Notable Holdings & Rationale 
  • Parada asserted that under Pereira v. Sessions, their NTAs did not activate the stop-time rule and they had since accrued the necessary 10 years of physical presence to apply for cancellation of removal. 
  • The Fifth Circuit reviewed the BIA's denial under the "highly deferential abuse-of-discretion standard" and determined that the standard was met here because the BIA's decision was based on a legally erroneous interpretation of the statutes governing NTAs and the stop-time rule. The Supreme Court has since reinforced the holding of Pereira in Niz-Chavez. 
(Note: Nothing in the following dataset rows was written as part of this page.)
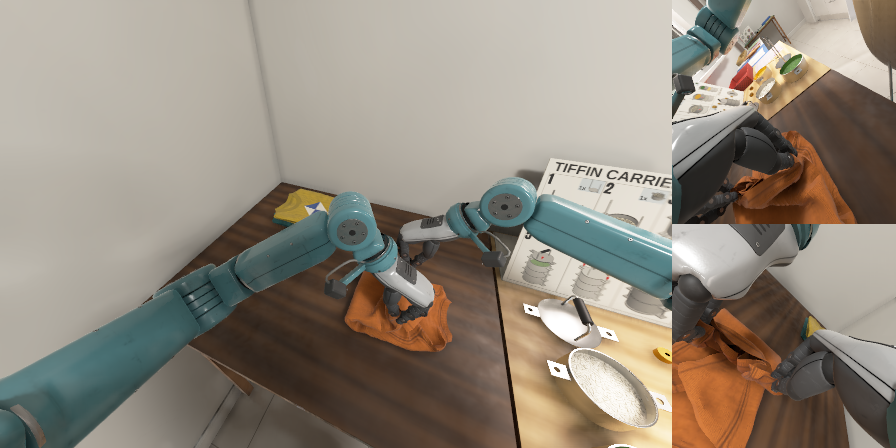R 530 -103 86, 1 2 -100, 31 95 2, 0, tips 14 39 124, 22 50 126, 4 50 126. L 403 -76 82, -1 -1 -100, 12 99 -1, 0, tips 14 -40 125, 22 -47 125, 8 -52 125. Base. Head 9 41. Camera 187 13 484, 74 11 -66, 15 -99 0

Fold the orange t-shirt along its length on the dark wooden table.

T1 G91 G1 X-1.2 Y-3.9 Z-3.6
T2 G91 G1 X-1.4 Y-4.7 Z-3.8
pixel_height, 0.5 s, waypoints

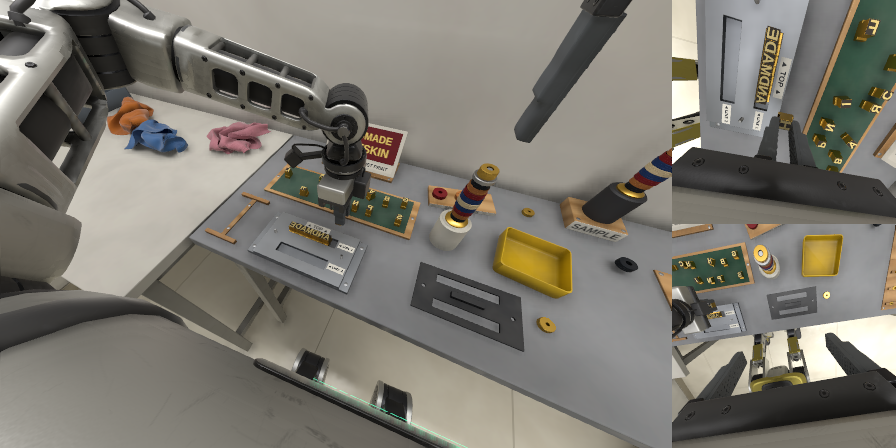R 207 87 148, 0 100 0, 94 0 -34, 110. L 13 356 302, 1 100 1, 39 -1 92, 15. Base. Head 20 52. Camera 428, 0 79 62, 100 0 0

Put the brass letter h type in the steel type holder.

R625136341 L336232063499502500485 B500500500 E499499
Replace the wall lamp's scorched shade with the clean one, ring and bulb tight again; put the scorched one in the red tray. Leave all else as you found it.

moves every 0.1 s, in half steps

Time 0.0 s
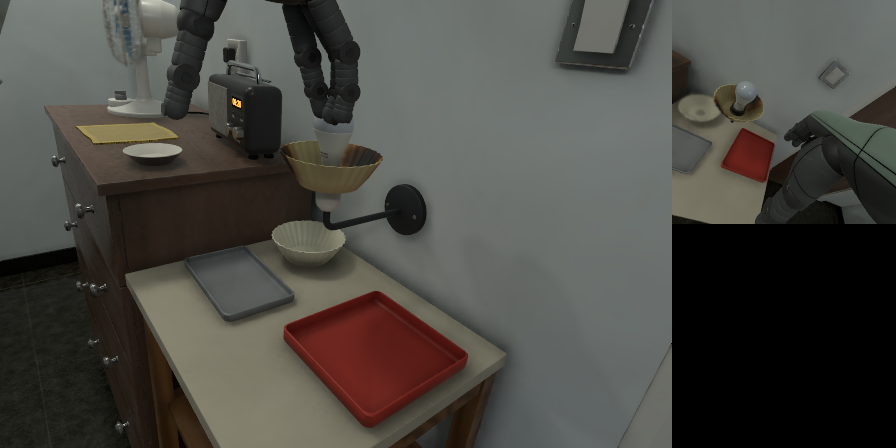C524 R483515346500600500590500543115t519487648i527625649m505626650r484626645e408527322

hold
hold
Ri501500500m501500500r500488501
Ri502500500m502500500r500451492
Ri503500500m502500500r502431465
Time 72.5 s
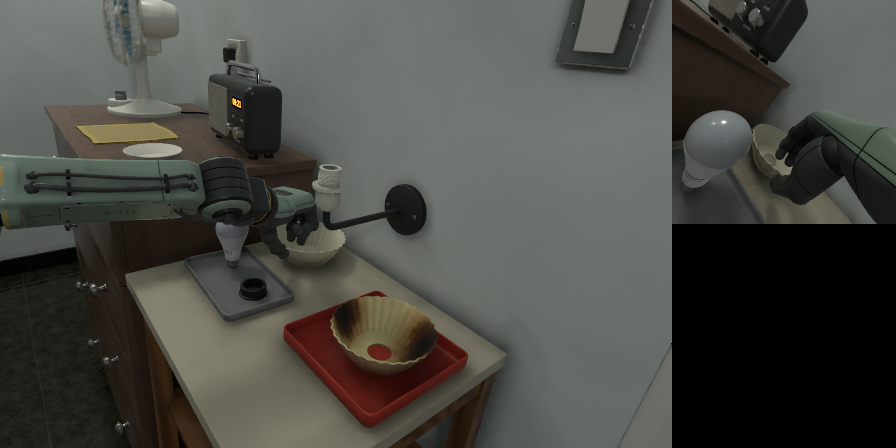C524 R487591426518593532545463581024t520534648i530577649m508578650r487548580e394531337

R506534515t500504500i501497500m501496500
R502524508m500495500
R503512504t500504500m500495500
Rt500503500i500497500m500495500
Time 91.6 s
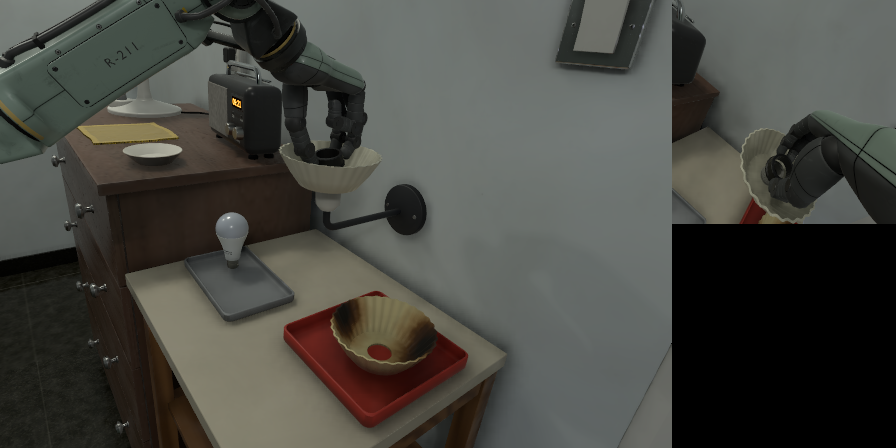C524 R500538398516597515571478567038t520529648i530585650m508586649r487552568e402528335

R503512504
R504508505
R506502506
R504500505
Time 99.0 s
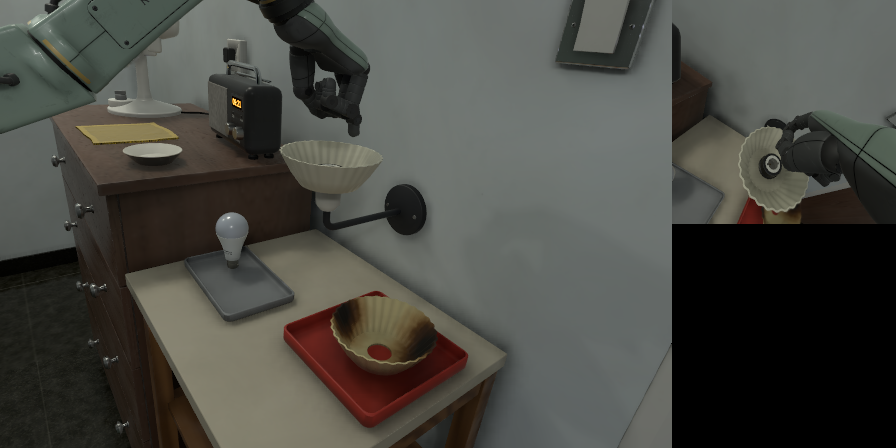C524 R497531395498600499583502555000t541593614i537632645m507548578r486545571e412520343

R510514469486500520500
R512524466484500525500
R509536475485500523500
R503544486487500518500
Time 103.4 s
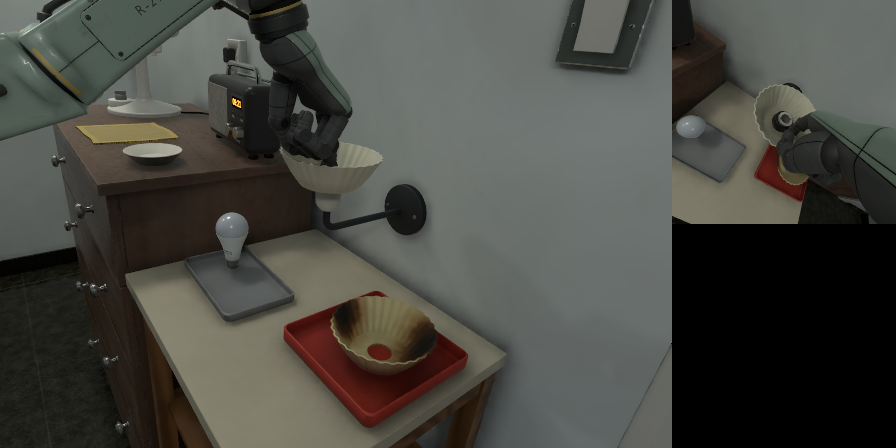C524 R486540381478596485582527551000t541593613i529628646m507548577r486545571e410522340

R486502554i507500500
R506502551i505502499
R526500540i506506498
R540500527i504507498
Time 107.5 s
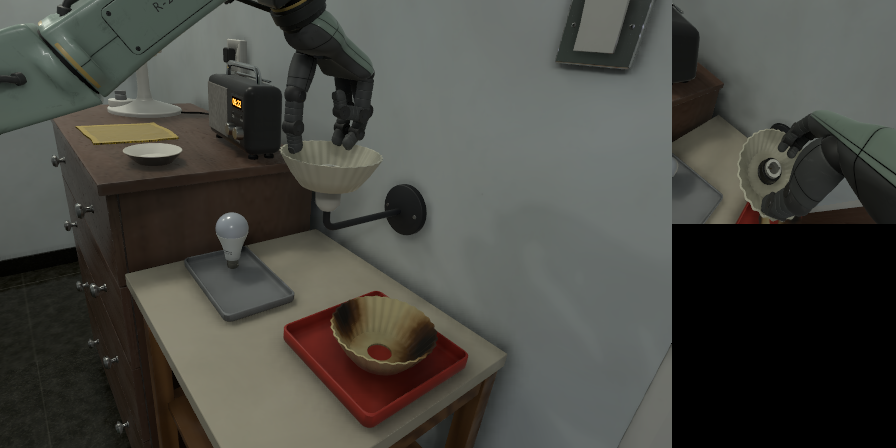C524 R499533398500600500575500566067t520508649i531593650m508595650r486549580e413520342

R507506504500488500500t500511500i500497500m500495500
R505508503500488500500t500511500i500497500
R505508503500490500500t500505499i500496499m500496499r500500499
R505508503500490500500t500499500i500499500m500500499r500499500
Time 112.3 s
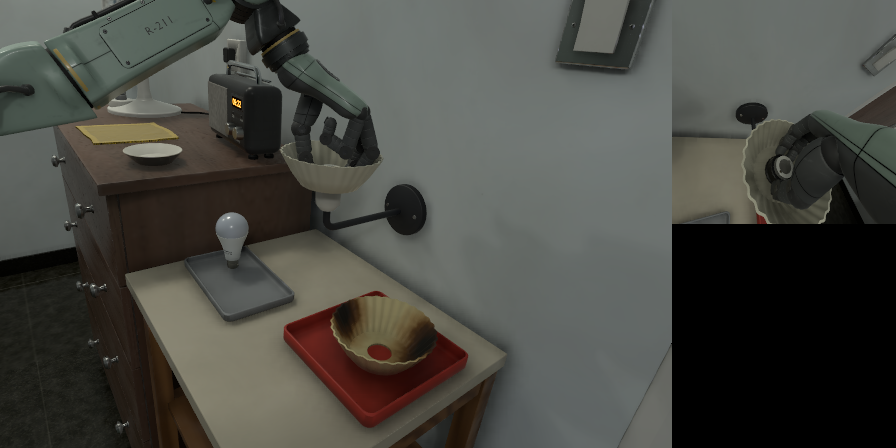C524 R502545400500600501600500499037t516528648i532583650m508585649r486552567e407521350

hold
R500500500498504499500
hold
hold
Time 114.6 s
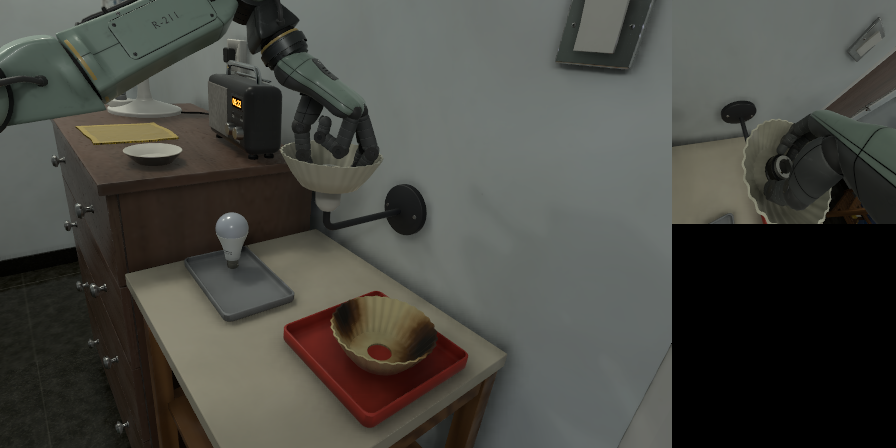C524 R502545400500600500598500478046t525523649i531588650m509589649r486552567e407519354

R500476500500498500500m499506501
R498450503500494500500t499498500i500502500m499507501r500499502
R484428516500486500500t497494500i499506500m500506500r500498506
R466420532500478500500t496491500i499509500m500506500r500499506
  • The Fifth Circuit granted the petition for review and remanded the case to the BIA for further proceedings consistent with this opinion.

Supreme Court

U.S., et al. v. Texas, et al., Case No. 22-40367 

Facts & Background 
  • The states of Texas and Louisiana brought suit against the Department of Homeland Security (DHS), et. al.,  in the United States District Court for the Southern District of Texas related to the DHS memorandum dated September 30, 2021 ("Mayorkas Memo" or "Final Memo") directing immigration enforcement to assess "the individual and the totality of facts and circumstances." 
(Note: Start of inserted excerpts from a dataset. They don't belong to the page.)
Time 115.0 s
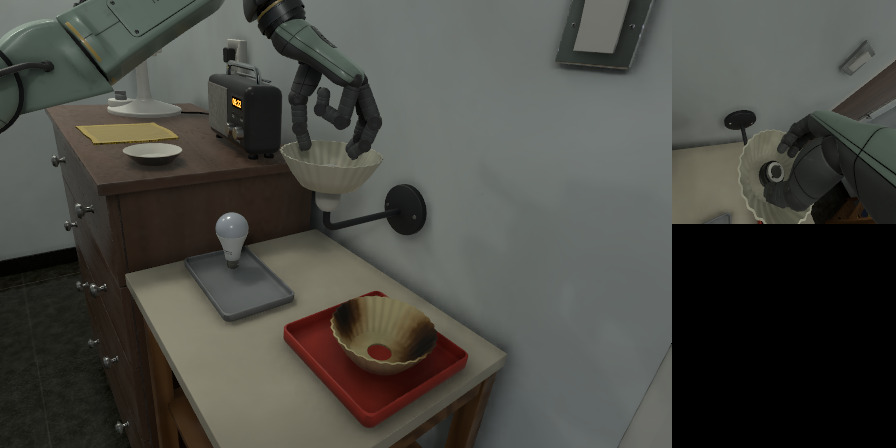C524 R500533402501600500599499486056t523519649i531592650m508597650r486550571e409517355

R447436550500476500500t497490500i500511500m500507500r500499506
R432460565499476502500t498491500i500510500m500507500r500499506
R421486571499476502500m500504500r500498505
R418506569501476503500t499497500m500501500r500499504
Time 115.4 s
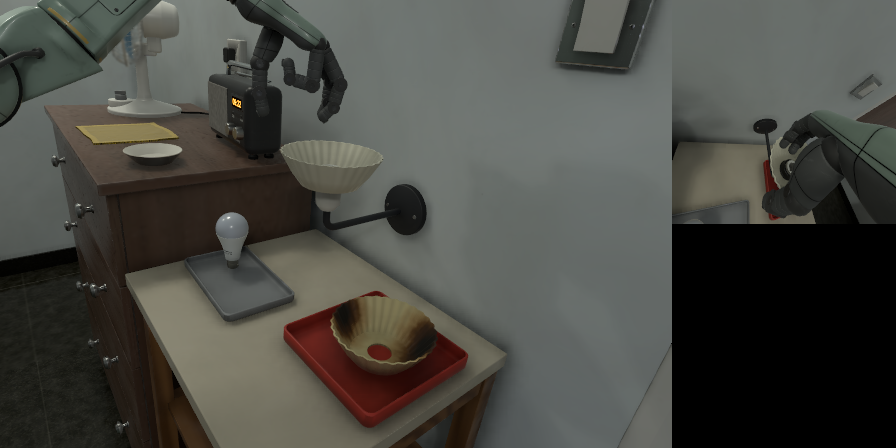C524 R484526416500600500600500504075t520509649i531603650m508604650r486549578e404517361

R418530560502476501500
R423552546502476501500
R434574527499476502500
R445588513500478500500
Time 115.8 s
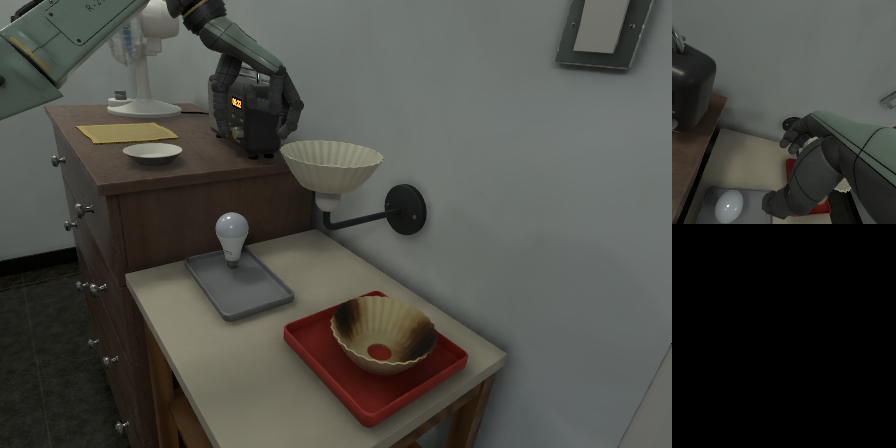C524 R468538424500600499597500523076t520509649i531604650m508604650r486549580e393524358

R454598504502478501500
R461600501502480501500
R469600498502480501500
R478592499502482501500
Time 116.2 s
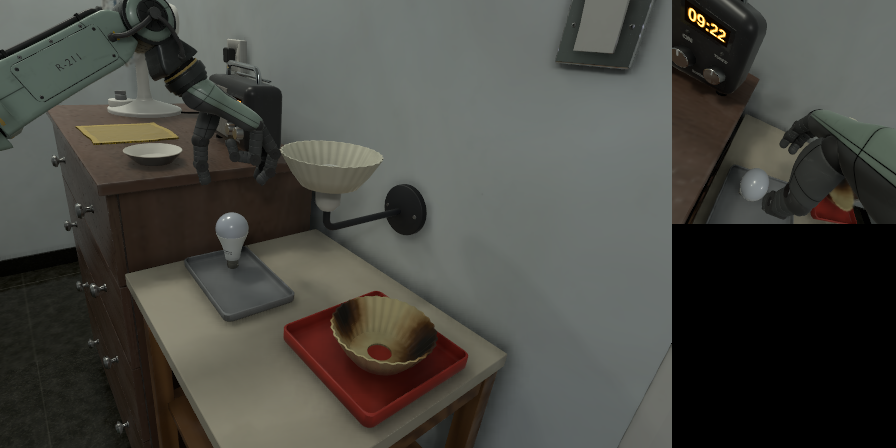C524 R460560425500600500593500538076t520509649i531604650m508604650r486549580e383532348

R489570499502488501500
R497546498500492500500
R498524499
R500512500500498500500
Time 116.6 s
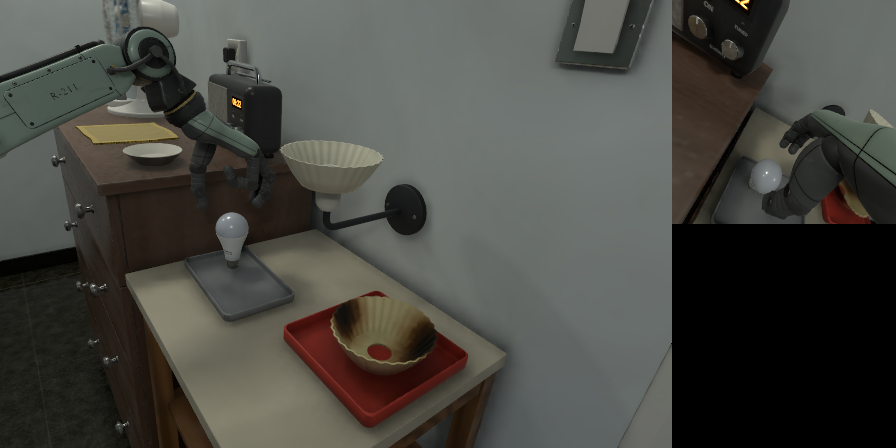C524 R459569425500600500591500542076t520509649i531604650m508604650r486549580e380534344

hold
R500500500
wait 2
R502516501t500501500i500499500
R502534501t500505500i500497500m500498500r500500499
  • The district court determined that the rule conflicts with federal statutes, is arbitrary and capricious, and that its promulgation was procedurally invalid. DHS then requested that the Fifth Circuit stay the district court's vacatur of the rule. The Fifth Circuit stated in its opinion that it is "inclined to agree" with the district court. 
Notable Holdings & Rationale 
  • On September 12, 2022, the petitioners filed their brief. 
  • Briefs were submitted by nine amici curiae. 
  • Oral argument will be heard during the upcoming Supreme Court term, though a date has not yet been set.